A Procedure é onde a lógica executável vive.

Ela pode ser implementada como:

  • Um método simples
  • Ou uma classe dedicada, quando há necessidade de reutilização e organização

A Procedure:

  • Recebe dados já resolvidos
  • Executa ações
  • Delega interações de UI aos Page Objects

Ela responde à pergunta:

Como o cenário é executado?

Page Object

O Page Object encapsula interações com a interface do usuário.

No Probato:

  • Ele segue o padrão clássico de Page Object
  • Não conhece Script nem Suite
  • É enriquecido semanticamente por meio de anotações

Anotações como @Action e @Param permitem:

  • Rastreabilidade
  • Geração de logs e relatórios mais ricos
  • Melhor observabilidade da execução

O Page Object responde à pergunta:

Como interagir com o sistema?

Dataset

O Dataset define os dados de teste utilizados na execução.

Ele é:

  • Externo ao código
  • Declarado no Script
  • Responsável por habilitar execução data-driven de forma nativa

Cada entrada de Dataset pode gerar uma execução independente do mesmo Script.

O Dataset responde à pergunta:

Com quais dados o cenário será executado?

Database

O conceito de Database no Probato representa o estado da aplicação.

Scripts SQL podem ser executados:

  • No nível da Suite (estado global)
  • No nível do Script (estado específico do cenário)

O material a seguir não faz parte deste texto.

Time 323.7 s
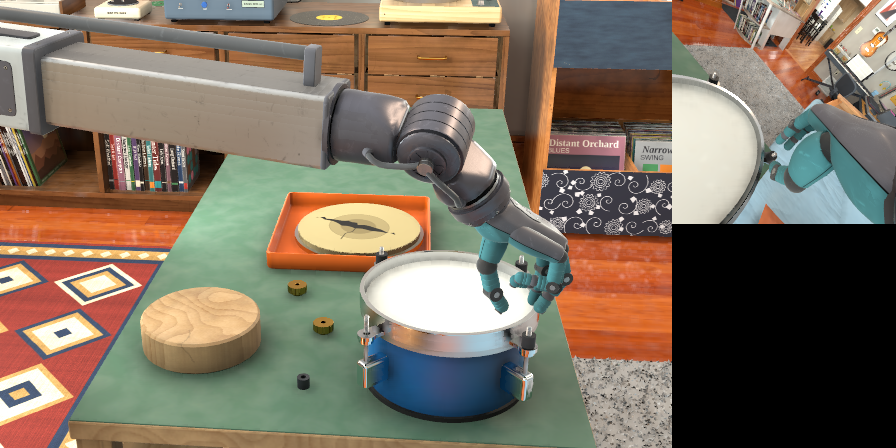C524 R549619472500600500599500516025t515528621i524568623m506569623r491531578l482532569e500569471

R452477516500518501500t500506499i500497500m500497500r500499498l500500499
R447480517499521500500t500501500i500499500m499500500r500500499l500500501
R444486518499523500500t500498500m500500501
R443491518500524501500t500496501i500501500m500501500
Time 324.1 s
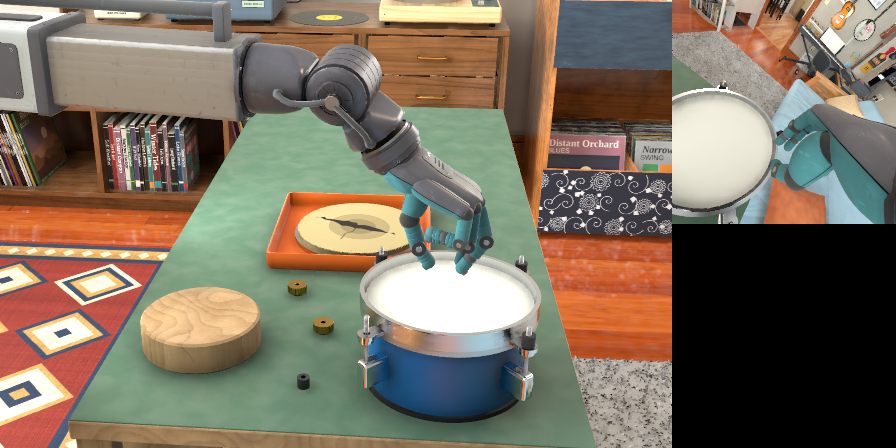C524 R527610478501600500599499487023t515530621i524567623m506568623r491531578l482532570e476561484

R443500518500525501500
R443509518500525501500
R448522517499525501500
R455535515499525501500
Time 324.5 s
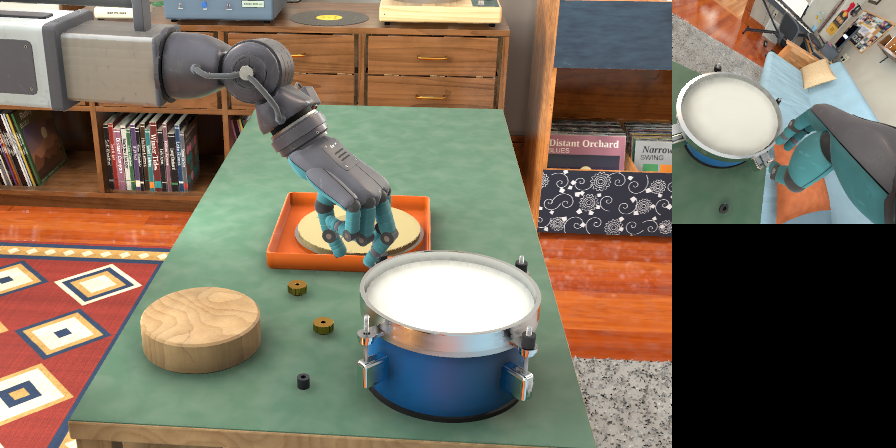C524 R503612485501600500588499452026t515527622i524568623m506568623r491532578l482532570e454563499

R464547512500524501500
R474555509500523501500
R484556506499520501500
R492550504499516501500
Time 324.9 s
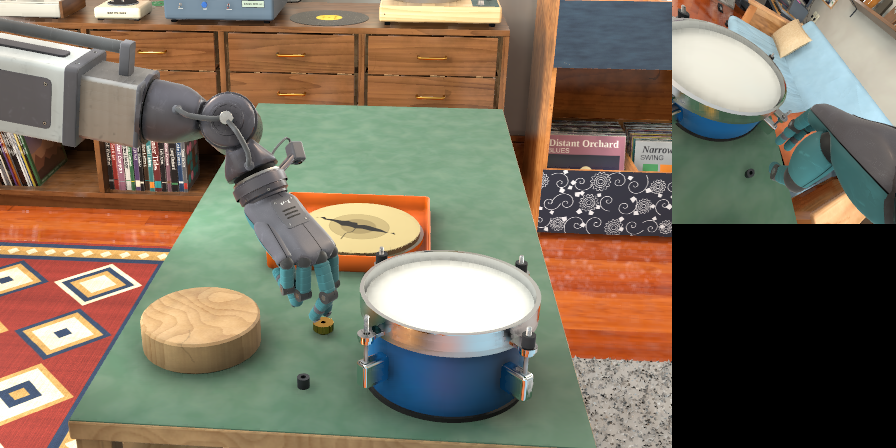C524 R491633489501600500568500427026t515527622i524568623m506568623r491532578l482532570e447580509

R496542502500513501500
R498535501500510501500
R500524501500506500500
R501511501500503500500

Essa abordagem garante que:

  • Estado não fique misturado com lógica
  • Testes sejam mais previsíveis e reprodutíveis

O Database responde à pergunta:

Em qual estado o sistema deve estar antes da execução?

Conceitos transversais

Além dos conceitos estruturais, o Probato utiliza componentes que atuam de forma transversal durante a execução.

Configuração e execução

O framework utiliza configuração centralizada para definir aspectos como:

  • Browsers
  • Timeouts
  • Captura de evidências
  • Integração com o Probato Manager

Essas definições ficam fora do código, normalmente em arquivos YAML, reforçando a separação entre intenção do teste e ambiente de execução.

Probato Manager

O Probato Manager é o componente responsável por consumir os dados gerados durante a execução dos testes.

Ele fornece:

  • Métricas
  • Relatórios
  • Histórico de execuções
  • Visibilidade para stakeholders não técnicos

O Manager não executa testes — ele observa, consolida e apresenta resultados.

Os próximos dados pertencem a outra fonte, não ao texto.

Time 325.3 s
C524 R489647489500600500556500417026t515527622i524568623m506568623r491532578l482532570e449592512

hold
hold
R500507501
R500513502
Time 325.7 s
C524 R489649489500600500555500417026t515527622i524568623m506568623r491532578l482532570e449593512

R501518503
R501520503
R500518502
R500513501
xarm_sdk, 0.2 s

Como navegar a partir daqui

A partir deste ponto, recomenda-se a seguinte ordem de leitura:

  1. Suite
  2. Script
  3. Procedure
  4. Page Object
  5. Dataset
  6. Database

Essa sequência segue exatamente o modelo mental do framework.

Considerações finais

O Probato não busca ser genérico ou neutro. Ele foi projetado para impor estrutura, previsibilidade e clareza em projetos de automação de testes.

Compreender esses conceitos é essencial antes de avançar para documentação prática e guias de uso.